While at WuXi NextCODE, Dr. Williams was responsible for leading the clinical development of large-scale genomics and target biomarker discovery programs. Previously, he was with cancer detection company GRAIL as Group Medical Director and Program Lead of the Circulating Cell-Free Genome Atlas (CCGA), the largest-ever prospective study of circulating nucleic acids in cancer. He also guided the development of early clinical oncology assets as Head of Early Development Oncology Group and Early Development Leader at Amgen. While Senior Medical Director at Puma Biotechnology, Dr. Williams led the Phase 2 and Phase 3 trials in metastatic breast cancer and lung cancer for the development of the targeted cancer therapeutic Nerlynx (neratinib). He was also a clinical hematology and oncology fellow, and later an NIH-funded faculty member, at St. Jude’s Children’s Research Hospital where he focused on translational biology and therapeutics studies within the molecular oncology and hematological malignancies programs.
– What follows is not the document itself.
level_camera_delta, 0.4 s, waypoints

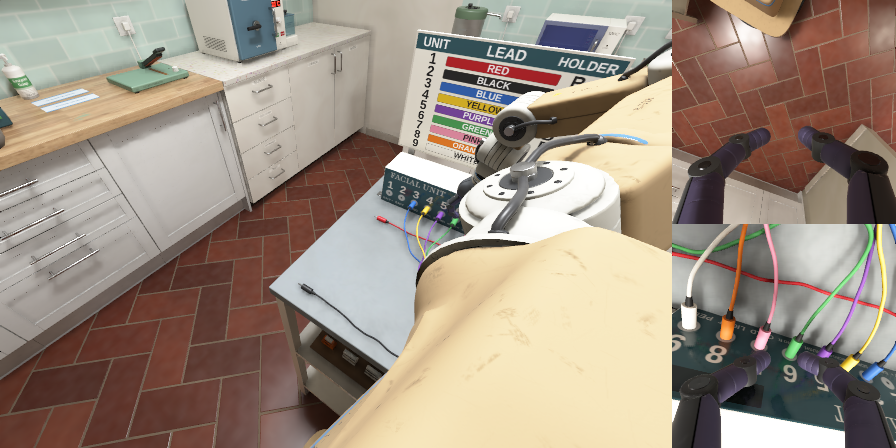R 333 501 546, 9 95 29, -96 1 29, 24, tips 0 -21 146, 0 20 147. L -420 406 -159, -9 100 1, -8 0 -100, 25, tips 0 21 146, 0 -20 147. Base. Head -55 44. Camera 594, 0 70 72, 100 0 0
He has co-authored 60 publications in high impact clinical, translational and basic research journals including NEJM, Nature and Cancer Cell, and is the co-inventor on two patents. Dr. Williams holds an MBBS and PhD as well as a BMedSc from University of Queensland, Australia.

"Currently available therapies don’t provide sufficient clinical benefit to most patients with genetically-defined cancers. Kinnate has developed an impressive platform of kinase inhibitors that could fill this significant unmet need," said Dr. Williams. "I look forward to working with Kinnate’s world-renowned team of drug hunters, life science investors, and scientific advisors to rapidly bring these targeted medicines to the cancer patients who will benefit from these potentially life-saving therapies."

At Kinnate, Dr. Kania will be instrumental in advancing the company’s early-stage development programs. Prior to joining Kinnate, he spent more than 20 years in various senior roles at Pfizer, where he was most recently, Senior Director, Design Chemistry. Other positions he held at the company include Senior Director of Cancer Chemistry, Project Leader and Scientist. While at Pfizer, he was co-inventor for a number of FDA-approved precision oncology therapies including Inlyta (axitinib), Lorbrena (loratinib) and Xalkori (crizotinib). Dr. Kania has published nearly 40 peer-reviewed journal articles and holds 19 patents in drug development-related areas. He holds a PhD and MA in Organic Chemistry from Harvard University and a BS in Chemistry from University of California, Berkeley.

"Kinnate has built an exceptional team with deep expertise across medicinal chemistry, cancer genetics and translational biology and I am pleased to join them in the development of new cancer treatments for people who currently have limited options," added Dr. Kania.